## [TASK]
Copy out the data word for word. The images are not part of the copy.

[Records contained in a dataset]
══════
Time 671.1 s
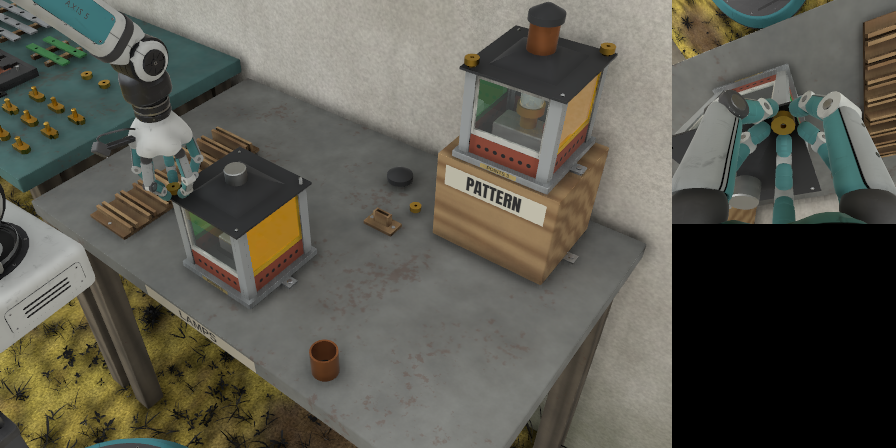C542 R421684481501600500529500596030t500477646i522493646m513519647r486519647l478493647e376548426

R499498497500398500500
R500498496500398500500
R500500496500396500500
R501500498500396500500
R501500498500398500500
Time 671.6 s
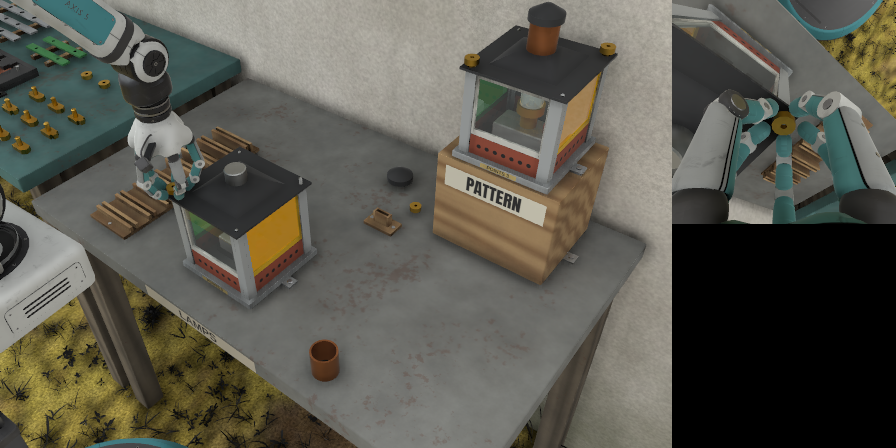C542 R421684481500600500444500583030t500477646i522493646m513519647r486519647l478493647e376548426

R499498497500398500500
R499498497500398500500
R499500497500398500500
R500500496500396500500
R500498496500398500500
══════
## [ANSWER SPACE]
Time 671.1 s
C542 R421684481501600500529500596030t500477646i522493646m513519647r486519647l478493647e376548426

R499498497500398500500
R500498496500398500500
R500500496500396500500
R501500498500396500500
R501500498500398500500
Time 671.6 s
C542 R421684481500600500444500583030t500477646i522493646m513519647r486519647l478493647e376548426

R499498497500398500500
R499498497500398500500
R499500497500398500500
R500500496500396500500
R500498496500398500500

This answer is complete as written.